This strategy under the Trump administration, known as “Foreign Entity of Concern” (FEoC), will deny tax credits for any new resources that received “material assistance” from a “prohibited foreign entity,” which will discourage trade with China.
An executive order further supports FEoC to suppress renewable investment by targeting foreign-produced, carbon-free markets, narrowing IRA tax credit eligibility, prioritizing traditional generation on public lands, and eliminating wind and solar projects.
Though the market is losing future IRA tax credits, it won’t eliminate all carbon-free resources because of existing natural gas supply chain challenges.
While competitive markets in many regions will favor natural gas for additional capacity, some regions will find natural gas cost-prohibitive to energy storage and renewable resources. This is largely because of the scarcity of gas-fired combustion turbines and associated labor, driving up costs and extending lead times.
Generating electricity from natural gas requires substantial capital investment, and procuring turbines and other necessary equipment is increasingly difficult.

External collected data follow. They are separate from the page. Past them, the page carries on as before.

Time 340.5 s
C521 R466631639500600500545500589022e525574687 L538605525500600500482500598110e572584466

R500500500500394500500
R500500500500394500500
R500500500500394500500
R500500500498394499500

The cost and lead times for natural gas turbine parts are escalating. For instance, a GE Vernova turbine currently requires roughly a four-year lead time and costs two to three times more than it did in 2022.
This situation may see some improvement as GE Vernova invests in a new factory to boost component output by 35%. Additionally, the DOE has stated it wants to call on the Defense Production Act to encourage the production of natural gas equipment.
Interpreting future market signals in power markets requires understanding policy changes. Policies often add to the myriad factors that influence electricity prices. Although federal and state regulators face pressure to maintain low consumer prices, long-term operations should sustain high energy and ancillary service prices.
When energy and ancillary service markets artificially suppress prices, it becomes difficult for long-term market operations to accurately interpret market signals.
As the saying goes, the cure to high prices is high prices, so market mechanisms can incentivize the procurement of additional resources and find a more affordable equilibrium to meet demand.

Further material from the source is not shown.